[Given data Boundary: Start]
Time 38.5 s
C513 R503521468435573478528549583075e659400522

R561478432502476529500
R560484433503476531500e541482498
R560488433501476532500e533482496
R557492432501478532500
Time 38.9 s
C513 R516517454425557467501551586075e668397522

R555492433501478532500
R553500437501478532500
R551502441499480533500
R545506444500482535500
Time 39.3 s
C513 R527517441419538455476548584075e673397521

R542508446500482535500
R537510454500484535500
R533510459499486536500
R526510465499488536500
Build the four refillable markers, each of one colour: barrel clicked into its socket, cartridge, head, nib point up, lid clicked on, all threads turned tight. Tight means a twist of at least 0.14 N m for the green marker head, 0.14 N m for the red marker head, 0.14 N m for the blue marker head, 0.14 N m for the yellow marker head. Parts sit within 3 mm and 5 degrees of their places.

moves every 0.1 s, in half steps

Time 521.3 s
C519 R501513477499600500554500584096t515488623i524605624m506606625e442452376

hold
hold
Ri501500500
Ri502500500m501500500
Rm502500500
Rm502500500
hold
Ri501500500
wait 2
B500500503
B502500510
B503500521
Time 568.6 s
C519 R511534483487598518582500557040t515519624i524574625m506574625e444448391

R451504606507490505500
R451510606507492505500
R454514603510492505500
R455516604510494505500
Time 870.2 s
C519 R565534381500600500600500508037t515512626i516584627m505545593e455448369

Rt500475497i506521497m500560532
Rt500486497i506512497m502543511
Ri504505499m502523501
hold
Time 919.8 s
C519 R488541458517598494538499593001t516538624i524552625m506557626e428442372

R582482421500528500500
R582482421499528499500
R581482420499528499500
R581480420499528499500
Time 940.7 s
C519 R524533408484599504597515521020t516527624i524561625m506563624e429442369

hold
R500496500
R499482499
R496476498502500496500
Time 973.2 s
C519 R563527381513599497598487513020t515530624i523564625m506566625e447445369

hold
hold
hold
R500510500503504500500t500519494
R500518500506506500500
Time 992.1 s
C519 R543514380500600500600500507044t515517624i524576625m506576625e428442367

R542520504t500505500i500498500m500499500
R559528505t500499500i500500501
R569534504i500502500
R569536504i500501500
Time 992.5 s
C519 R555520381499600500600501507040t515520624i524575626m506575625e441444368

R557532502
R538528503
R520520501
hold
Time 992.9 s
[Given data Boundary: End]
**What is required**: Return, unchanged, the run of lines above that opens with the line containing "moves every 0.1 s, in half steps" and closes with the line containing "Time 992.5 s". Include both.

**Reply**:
moves every 0.1 s, in half steps

Time 521.3 s
C519 R501513477499600500554500584096t515488623i524605624m506606625e442452376

hold
hold
Ri501500500
Ri502500500m501500500
Rm502500500
Rm502500500
hold
Ri501500500
wait 2
B500500503
B502500510
B503500521
Time 568.6 s
C519 R511534483487598518582500557040t515519624i524574625m506574625e444448391

R451504606507490505500
R451510606507492505500
R454514603510492505500
R455516604510494505500
Time 870.2 s
C519 R565534381500600500600500508037t515512626i516584627m505545593e455448369

Rt500475497i506521497m500560532
Rt500486497i506512497m502543511
Ri504505499m502523501
hold
Time 919.8 s
C519 R488541458517598494538499593001t516538624i524552625m506557626e428442372

R582482421500528500500
R582482421499528499500
R581482420499528499500
R581480420499528499500
Time 940.7 s
C519 R524533408484599504597515521020t516527624i524561625m506563624e429442369

hold
R500496500
R499482499
R496476498502500496500
Time 973.2 s
C519 R563527381513599497598487513020t515530624i523564625m506566625e447445369

hold
hold
hold
R500510500503504500500t500519494
R500518500506506500500
Time 992.1 s
C519 R543514380500600500600500507044t515517624i524576625m506576625e428442367

R542520504t500505500i500498500m500499500
R559528505t500499500i500500501
R569534504i500502500
R569536504i500501500
Time 992.5 s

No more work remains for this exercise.